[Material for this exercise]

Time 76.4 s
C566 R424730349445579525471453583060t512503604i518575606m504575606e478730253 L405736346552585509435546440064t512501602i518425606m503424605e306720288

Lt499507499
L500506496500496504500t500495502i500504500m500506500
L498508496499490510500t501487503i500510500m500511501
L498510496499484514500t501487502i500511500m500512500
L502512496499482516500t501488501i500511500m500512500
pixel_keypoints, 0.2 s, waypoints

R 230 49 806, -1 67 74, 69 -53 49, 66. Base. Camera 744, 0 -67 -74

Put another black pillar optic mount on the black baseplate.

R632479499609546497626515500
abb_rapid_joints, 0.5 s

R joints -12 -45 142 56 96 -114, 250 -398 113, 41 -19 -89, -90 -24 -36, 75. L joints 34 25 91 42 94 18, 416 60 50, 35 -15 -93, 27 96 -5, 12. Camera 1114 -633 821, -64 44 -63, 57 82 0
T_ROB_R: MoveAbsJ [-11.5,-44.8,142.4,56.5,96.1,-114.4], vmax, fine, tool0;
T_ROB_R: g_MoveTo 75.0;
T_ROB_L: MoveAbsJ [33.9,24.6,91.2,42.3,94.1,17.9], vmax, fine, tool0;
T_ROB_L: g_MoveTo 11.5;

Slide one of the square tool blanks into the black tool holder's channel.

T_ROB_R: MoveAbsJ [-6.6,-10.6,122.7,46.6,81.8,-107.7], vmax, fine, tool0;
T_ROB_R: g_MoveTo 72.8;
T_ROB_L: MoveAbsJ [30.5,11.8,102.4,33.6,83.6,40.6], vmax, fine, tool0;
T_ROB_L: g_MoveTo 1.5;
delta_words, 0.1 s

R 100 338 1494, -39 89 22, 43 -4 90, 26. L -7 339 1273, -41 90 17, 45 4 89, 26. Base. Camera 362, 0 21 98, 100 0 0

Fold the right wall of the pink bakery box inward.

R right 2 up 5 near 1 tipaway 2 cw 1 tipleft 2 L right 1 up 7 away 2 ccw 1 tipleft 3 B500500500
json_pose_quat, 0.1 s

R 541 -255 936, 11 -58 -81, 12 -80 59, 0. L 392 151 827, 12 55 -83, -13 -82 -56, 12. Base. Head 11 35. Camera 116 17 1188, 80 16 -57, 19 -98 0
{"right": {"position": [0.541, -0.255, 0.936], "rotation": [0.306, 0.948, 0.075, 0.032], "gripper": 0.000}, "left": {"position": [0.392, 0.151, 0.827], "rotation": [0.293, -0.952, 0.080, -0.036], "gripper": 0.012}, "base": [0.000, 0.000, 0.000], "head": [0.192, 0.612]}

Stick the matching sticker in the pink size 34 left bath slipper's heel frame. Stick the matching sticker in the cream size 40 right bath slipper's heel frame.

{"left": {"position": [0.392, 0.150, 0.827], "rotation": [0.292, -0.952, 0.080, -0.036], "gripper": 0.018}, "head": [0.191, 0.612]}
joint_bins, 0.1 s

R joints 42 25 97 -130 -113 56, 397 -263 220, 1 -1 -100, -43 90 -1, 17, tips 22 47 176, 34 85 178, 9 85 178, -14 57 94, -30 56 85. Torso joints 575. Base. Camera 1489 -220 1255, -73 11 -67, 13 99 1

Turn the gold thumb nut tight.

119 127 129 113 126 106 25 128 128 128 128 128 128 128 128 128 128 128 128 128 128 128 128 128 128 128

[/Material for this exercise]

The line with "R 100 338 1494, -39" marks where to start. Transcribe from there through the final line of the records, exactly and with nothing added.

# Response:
R 100 338 1494, -39 89 22, 43 -4 90, 26. L -7 339 1273, -41 90 17, 45 4 89, 26. Base. Camera 362, 0 21 98, 100 0 0

Fold the right wall of the pink bakery box inward.

R right 2 up 5 near 1 tipaway 2 cw 1 tipleft 2 L right 1 up 7 away 2 ccw 1 tipleft 3 B500500500
json_pose_quat, 0.1 s

R 541 -255 936, 11 -58 -81, 12 -80 59, 0. L 392 151 827, 12 55 -83, -13 -82 -56, 12. Base. Head 11 35. Camera 116 17 1188, 80 16 -57, 19 -98 0
{"right": {"position": [0.541, -0.255, 0.936], "rotation": [0.306, 0.948, 0.075, 0.032], "gripper": 0.000}, "left": {"position": [0.392, 0.151, 0.827], "rotation": [0.293, -0.952, 0.080, -0.036], "gripper": 0.012}, "base": [0.000, 0.000, 0.000], "head": [0.192, 0.612]}

Stick the matching sticker in the pink size 34 left bath slipper's heel frame. Stick the matching sticker in the cream size 40 right bath slipper's heel frame.

{"left": {"position": [0.392, 0.150, 0.827], "rotation": [0.292, -0.952, 0.080, -0.036], "gripper": 0.018}, "head": [0.191, 0.612]}
joint_bins, 0.1 s

R joints 42 25 97 -130 -113 56, 397 -263 220, 1 -1 -100, -43 90 -1, 17, tips 22 47 176, 34 85 178, 9 85 178, -14 57 94, -30 56 85. Torso joints 575. Base. Camera 1489 -220 1255, -73 11 -67, 13 99 1

Turn the gold thumb nut tight.

119 127 129 113 126 106 25 128 128 128 128 128 128 128 128 128 128 128 128 128 128 128 128 128 128 128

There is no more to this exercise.